这首诗的妙处在于把普通溪流写出丰富内涵。双溪汇合既是自然现象,也暗含“殊途同归”的人生感悟;“六月借秋”的想象既消解暑热,又抒发对山林的喜爱。如陆游所说“文章本天成,妙手偶得之”,陈岩用质朴语言让山水展现灵性,与他《九华诗集》其他作品一样,在简单中见真挚,在细微处显胸怀。
磊磈中间忽洞开,旧题字字照苍苔。
只言如我贪山少,亦有游人先我来。
《石屋》描绘山居趣味。首句“磊磈(lěi kuǐ)中间忽洞开”以天然岩洞喻隐士居所,“磊磈”既符合平仄规则,又通过字形三石相叠强化厚重感。苏轼“山色空蒙雨亦奇”的天然意趣在此得到呼应。

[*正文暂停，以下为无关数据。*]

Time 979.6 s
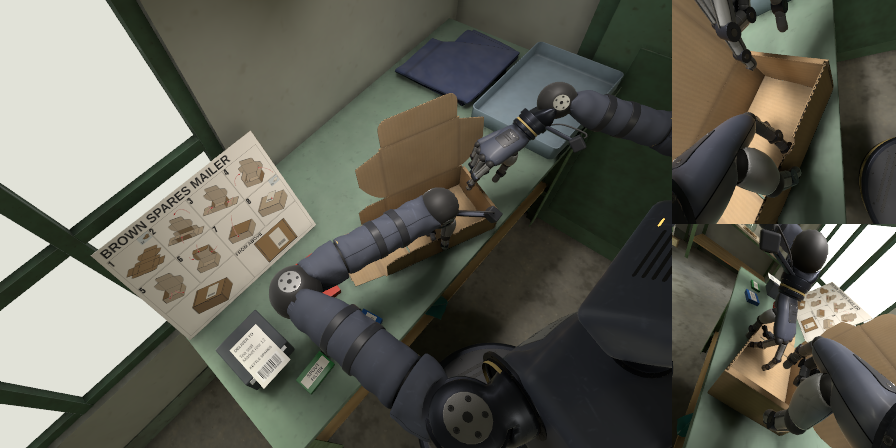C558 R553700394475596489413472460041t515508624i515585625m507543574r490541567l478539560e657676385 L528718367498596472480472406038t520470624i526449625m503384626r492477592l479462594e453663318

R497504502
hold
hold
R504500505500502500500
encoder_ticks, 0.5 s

第二句“旧题字字照苍苔”展现时空交错之景:石壁青苔间隐约可见前人题刻。王维“来者复为谁”的怅惘在此转为从容,苔痕记录岁月流转,题刻承载文化延续。“照”字既写洞顶透光,也喻文化传承。
后两句“只言如我贪山少,亦有游人先我来”体现心境转变。前句尚有陶渊明归隐田园的独得之乐,后句顿悟山水知音自古不绝,这与欧阳修“山水之乐,得之心而寓之酒也”的感悟相通。诗人从自得转为共情,发现前人足迹时的讶异终化作会心一笑。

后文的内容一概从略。